Privacy rules don’t allow Pollard to know the identity of his donor, though doctors told him it was “a big man.” What is allowed: A recipient can write a letter that will be delivered to the donor’s family if they want. (They can also write the recipient, though Pollard had not received such a letter yet.)

Speaking from temporary housing in Nashville, Tennessee, where he needs to stay for the next six to eight weeks so he can have the proper follow-up care, Pollard said he has written a draft of his letter. In it, he thanks the donor – whom he calls a hero – and offers to connect.

“I would like to show them how their big man’s heart is living on and helping people,” he said. “I would love to show them this heart isn’t going to waste.”

Pollard has been warned that many donors’ families don’t want contact with the recipient, because it makes them relive their loved ones’ death. Heart donors, in particular, are often accident victims who were otherwise healthy.

“If it’s a healthy heart, that’s because something else killed them,” Pollard said. “I hope they reach out, because I would like to include them in the rest of my life.”

That life has already improved.

Even after he retired from the NBA, Pollard liked to keep busy – with broadcasting, a few acting roles and as a reality show contestant. But over the last few months, he needed to stop to rest even just walking around the house.

It was only when he woke up after the five-hour surgery that he realized how bad things had gotten.

“I was laying around all the time. That just became my new normal,” he said. “As an athlete, you just sort of put things out of your mind. You push through it. But I couldn’t push that heart. I can already tell I can push this heart.”

After the transplant, which was performed by Dr. Ashish Shah, Pollard was walking around the hospital ward within a day. He is now up to “easy squats,” and working on his balance.

“I’m a mover. I don’t sit around well,” Pollard said.

On Thursday, Pollard danced and shadow-boxed his way down the hospital corridor in a tank top that said “BUT DID YOU DIE?” His care-givers applauded as he yelled “I’m getting out!” and mugged for a camera as he rang the discharge bell.

Pollard said he is going to campaign for organ donation.

“I’m going to annoy people with becoming a donor. That’s going to be a project for the rest of my life,” he said.

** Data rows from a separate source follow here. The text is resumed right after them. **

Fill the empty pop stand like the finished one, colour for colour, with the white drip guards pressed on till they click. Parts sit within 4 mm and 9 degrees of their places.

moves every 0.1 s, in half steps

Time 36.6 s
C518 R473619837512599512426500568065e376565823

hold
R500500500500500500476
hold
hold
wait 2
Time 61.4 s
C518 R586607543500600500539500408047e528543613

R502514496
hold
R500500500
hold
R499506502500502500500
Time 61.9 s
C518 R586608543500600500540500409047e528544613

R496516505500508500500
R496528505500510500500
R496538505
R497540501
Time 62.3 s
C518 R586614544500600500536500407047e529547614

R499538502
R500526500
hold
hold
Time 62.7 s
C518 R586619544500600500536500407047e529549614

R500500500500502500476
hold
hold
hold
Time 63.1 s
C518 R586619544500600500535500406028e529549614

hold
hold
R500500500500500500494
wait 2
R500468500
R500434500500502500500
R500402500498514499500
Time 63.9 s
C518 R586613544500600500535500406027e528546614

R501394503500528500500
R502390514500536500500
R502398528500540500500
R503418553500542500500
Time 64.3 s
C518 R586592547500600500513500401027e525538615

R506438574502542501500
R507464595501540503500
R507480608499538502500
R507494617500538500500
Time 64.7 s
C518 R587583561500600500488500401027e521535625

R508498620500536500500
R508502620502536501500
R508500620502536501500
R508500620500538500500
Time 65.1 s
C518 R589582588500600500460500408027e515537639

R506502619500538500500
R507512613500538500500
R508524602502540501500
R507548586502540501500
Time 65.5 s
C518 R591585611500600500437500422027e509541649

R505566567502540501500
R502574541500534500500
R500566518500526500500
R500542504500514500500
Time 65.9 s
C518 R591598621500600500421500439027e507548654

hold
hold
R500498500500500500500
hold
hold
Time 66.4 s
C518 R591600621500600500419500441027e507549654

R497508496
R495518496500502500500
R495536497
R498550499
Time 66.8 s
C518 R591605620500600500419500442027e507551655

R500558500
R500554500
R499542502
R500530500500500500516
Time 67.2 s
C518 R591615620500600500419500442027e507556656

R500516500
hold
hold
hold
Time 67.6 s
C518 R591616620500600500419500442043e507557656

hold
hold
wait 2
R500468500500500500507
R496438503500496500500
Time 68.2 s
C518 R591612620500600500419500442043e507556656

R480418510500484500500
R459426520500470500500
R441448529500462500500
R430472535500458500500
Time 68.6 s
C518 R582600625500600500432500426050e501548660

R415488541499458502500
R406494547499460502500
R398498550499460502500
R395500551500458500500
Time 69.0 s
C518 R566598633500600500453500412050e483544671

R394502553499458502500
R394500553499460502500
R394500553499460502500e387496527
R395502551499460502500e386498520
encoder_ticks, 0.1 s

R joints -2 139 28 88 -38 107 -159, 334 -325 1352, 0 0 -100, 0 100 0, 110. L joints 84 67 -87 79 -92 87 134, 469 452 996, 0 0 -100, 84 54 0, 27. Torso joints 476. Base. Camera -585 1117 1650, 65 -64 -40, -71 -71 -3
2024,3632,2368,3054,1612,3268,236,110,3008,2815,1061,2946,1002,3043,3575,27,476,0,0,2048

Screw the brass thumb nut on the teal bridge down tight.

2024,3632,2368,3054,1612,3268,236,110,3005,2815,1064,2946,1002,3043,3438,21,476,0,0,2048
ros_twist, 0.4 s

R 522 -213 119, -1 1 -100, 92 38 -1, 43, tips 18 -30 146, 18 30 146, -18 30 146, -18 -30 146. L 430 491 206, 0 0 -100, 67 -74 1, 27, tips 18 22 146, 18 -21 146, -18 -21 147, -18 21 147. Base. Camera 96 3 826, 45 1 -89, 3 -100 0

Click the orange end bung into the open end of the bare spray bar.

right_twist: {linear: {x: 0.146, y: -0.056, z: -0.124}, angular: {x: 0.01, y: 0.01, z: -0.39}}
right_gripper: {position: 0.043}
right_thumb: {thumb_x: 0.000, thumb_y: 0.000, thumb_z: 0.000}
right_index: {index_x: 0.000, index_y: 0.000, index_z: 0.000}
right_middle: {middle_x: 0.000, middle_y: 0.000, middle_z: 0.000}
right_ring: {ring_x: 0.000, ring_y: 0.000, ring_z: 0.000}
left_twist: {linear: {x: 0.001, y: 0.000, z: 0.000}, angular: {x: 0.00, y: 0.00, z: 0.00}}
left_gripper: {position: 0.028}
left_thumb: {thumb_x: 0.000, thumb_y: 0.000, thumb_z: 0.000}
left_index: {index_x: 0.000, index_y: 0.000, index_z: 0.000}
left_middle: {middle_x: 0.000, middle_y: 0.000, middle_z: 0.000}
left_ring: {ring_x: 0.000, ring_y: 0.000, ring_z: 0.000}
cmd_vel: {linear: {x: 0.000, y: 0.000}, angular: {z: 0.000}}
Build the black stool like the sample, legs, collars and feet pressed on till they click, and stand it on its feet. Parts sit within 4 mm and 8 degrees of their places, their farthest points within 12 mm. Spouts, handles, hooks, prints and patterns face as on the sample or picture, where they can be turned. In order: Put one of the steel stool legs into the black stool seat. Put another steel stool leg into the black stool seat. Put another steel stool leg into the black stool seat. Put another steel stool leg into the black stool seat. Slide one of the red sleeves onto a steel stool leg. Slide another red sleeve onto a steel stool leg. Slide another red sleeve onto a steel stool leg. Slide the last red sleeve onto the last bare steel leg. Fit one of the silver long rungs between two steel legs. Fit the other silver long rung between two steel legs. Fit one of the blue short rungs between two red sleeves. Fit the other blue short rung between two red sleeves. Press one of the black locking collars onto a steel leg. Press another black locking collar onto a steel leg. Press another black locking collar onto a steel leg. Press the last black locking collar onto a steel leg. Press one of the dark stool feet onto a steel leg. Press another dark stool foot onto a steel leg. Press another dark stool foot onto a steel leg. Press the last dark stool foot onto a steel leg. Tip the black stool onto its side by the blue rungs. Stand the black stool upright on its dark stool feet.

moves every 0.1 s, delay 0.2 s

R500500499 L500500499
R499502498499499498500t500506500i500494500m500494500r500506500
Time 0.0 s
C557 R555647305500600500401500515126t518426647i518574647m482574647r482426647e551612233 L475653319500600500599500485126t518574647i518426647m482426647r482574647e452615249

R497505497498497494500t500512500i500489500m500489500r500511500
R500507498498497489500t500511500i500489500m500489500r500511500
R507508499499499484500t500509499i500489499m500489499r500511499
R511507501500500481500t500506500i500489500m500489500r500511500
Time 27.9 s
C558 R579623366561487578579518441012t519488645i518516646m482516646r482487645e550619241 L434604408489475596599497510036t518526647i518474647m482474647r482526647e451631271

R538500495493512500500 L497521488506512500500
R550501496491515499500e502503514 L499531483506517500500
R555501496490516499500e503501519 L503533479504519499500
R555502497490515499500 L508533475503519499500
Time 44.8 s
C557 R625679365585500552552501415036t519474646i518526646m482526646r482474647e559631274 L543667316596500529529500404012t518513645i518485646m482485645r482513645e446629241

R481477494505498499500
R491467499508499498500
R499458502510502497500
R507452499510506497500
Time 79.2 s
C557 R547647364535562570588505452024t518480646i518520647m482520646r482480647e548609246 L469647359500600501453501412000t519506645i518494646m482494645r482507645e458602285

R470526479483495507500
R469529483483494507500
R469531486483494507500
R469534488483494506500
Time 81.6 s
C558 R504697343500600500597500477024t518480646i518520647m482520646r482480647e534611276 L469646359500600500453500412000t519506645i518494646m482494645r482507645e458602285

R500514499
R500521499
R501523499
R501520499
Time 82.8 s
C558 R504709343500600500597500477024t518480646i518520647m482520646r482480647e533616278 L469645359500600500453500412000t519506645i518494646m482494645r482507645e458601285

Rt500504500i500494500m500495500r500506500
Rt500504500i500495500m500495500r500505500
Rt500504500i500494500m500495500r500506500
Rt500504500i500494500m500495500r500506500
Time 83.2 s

He’s already helped convince one person to sign up.

“I had never considered being an organ donor, because I wasn’t really educated about it and there were some fears when I thought about the process,” Dawn Pollard said. “It became our reality that Scot needed a heart, so I immediately got registered. I am proud to be an organ donor now. It makes me feel good knowing I could be helping someone live.”